Just like in animals, plant DNA encodes for the proteins a plant will need, and it requires thousands of genes to generate the machinery that carries out photosynthesis. To learn more about the genes involved in photosynthesis and exactly what they do, scientists at Princeton University have created an open-access library of mutant strains of a photosynthetic, single-celled alga. With this tool, the researchers identified 303 genes linked to photosynthesis, 21 of which are novel. The findings, which can provide new insight into this critical process, have been reported in Nature Genetics.
"The part of the plant responsible for photosynthesis is like a complex machine made up of many parts, and we want to understand what each part does," said Martin Jonikas, assistant professor of molecular biology at Princeton. "This library, we hope, will be one of the foundations that people will build on to make the next generation of discoveries."
The library contains strains of Chlamydomonas reinhardtii, a pond algae, which each carry one genetic mutation. There are 62,000 strains in the library, with mutations in about 80 percent of Chlamydomonas genes. Deciphering the role of each gene could help scientists engineer plants that can absorb more carbon dioxide or that grow faster, which may be desperately needed on a planet with a growing population and changing climate. The library can also help reveal more about intracellular communication in plants, and the movement of Chlamydomonas, which is powered by a cilium.

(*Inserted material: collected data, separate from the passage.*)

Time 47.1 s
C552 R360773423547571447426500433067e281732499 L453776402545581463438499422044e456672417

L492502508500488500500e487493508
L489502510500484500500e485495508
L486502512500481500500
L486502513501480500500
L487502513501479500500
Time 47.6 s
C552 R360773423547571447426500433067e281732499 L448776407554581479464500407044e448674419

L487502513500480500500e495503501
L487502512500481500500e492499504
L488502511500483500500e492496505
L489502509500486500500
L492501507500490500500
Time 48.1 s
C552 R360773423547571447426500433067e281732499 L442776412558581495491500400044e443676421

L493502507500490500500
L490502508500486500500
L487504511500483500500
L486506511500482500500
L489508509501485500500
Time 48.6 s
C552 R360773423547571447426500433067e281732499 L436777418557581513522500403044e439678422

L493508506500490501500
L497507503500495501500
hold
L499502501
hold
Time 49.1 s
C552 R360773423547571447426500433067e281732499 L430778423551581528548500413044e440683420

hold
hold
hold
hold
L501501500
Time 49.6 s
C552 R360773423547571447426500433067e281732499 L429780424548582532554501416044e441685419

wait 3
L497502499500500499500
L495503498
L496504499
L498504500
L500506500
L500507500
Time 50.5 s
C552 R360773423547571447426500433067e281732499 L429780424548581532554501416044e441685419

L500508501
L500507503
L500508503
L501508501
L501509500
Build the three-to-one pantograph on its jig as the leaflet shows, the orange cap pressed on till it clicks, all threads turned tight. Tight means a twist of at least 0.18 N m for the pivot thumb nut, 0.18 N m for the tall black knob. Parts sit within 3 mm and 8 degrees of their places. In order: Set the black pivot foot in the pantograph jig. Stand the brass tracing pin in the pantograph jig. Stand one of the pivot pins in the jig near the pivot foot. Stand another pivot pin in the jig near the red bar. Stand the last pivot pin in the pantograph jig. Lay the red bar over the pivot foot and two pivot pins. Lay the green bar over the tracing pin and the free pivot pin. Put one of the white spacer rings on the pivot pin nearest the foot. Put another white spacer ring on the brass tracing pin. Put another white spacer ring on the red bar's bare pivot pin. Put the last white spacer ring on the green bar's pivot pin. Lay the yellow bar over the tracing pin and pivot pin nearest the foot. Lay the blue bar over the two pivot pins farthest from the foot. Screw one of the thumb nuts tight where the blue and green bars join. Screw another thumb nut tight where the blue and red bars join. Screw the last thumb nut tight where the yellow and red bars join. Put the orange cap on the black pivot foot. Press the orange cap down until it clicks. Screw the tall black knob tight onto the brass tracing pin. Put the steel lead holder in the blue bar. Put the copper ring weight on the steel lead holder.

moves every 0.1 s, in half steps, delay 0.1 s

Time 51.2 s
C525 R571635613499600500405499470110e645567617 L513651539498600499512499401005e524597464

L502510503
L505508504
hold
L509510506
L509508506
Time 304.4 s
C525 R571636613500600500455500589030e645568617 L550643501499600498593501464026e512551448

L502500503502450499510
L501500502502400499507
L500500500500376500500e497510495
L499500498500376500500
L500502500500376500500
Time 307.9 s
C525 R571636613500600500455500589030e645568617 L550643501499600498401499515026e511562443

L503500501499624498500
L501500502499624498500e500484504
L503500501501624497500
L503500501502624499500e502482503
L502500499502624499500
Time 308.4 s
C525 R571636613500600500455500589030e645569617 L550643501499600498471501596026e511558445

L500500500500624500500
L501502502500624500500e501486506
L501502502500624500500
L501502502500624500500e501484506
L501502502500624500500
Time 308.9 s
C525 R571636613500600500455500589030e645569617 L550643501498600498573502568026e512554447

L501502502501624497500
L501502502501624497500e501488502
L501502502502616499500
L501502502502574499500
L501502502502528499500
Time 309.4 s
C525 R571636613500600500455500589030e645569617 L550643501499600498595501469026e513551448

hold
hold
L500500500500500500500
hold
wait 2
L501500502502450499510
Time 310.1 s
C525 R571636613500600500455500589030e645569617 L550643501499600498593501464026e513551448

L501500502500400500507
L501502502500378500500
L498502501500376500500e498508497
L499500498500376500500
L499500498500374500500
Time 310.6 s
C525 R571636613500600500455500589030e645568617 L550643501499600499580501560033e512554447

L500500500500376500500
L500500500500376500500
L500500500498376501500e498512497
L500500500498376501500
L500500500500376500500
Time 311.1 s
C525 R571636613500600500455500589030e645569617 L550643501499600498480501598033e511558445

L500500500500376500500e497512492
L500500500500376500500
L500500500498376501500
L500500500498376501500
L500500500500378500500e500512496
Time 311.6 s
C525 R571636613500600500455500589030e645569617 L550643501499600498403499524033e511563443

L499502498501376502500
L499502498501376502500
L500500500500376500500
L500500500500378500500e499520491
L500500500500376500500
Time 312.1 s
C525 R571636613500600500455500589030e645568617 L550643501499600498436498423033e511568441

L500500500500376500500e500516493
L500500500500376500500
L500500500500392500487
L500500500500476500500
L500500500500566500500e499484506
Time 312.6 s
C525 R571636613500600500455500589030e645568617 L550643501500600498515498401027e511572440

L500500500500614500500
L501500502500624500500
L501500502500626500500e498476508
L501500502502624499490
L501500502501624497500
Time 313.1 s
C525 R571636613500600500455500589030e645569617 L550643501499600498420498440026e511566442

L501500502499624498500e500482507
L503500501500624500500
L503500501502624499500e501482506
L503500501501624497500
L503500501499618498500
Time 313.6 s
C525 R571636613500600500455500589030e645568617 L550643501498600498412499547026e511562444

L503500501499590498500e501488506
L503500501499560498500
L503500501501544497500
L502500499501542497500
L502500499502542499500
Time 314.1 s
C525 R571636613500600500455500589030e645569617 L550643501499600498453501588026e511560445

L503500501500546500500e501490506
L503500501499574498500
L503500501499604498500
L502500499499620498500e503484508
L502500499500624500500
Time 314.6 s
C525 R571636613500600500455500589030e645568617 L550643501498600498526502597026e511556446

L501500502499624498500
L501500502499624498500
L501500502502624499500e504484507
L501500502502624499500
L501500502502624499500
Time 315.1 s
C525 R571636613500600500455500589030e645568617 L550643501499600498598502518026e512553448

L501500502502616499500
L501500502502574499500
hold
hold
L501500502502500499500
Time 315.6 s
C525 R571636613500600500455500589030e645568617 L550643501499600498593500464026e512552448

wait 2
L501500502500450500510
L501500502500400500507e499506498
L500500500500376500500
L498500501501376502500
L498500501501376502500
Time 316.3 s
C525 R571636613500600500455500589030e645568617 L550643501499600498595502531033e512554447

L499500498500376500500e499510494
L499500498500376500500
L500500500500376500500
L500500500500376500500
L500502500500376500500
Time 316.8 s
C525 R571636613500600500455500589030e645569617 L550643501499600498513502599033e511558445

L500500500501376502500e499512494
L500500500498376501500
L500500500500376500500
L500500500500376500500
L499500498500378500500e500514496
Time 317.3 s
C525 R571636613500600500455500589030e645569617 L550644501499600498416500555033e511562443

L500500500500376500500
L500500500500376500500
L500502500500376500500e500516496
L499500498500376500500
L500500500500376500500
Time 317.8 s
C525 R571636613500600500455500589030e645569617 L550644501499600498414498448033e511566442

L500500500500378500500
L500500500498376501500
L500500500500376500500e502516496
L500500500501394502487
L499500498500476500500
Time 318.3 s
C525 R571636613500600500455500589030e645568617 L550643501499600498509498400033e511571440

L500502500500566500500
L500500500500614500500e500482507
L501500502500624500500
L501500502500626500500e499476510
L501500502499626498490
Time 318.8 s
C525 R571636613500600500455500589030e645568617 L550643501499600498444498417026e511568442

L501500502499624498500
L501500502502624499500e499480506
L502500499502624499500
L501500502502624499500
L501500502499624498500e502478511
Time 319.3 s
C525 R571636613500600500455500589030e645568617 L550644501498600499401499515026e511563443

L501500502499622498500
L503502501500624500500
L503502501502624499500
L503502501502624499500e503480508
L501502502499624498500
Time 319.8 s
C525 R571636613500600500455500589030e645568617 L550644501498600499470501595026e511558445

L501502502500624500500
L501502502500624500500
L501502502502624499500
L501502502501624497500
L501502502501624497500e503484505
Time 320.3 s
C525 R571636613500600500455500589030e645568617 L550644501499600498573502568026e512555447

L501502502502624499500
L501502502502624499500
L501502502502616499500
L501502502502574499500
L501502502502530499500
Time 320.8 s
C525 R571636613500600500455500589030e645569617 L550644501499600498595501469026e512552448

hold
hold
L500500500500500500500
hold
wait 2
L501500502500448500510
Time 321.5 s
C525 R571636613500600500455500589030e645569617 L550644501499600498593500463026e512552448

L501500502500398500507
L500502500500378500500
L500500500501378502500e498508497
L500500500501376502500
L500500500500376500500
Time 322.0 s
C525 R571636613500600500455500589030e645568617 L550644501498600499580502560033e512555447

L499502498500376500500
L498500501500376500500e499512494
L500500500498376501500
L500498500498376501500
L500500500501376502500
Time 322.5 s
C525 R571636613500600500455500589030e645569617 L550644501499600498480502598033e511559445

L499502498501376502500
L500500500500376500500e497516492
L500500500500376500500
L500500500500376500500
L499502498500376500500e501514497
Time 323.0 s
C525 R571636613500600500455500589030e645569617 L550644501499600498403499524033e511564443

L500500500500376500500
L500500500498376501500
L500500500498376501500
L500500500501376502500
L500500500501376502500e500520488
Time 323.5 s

This is the first library to be generated for a photosynthetic, single-celled organism, which is a great research tool. These rapidly growing organisms, which now exist in a mutant library, can be easily observed. If a mutated strain is grown and it has difficulty moving or performing some other process, that provides an important clue about the function of the mutated gene.
The strains in the library have also been labeled with a kind of barcode, so multiple strains can be tested at the same time. In this work, thousands of mutant strains were grown in one flask and exposed to light. It was hypothesized that strains that didn’t grow carried mutations in genes that were involved in photosynthesis.
"Because this algal species is often used as a model to understand a wider range of biological processes, this library will be an important resource," said Karen Cone, a program director at the National Science Foundation.
"It is our hope that the Chlamydomonas mutant library and the genes identified will lead to numerous fundamental discoveries in photosynthesis, cell motility, and many other processes,” said the first author of the work Xiaobo Li, who was a Princeton postdoctoral researcher at the time of the study.
"I believe the success of this project will greatly accelerate research into photosynthesis and other processes for which Chlamy is a good model, and provide a lot of value to the scientific community,” said Weronika Patena, a senior bioinformatics analyst in the Jonikas laboratory.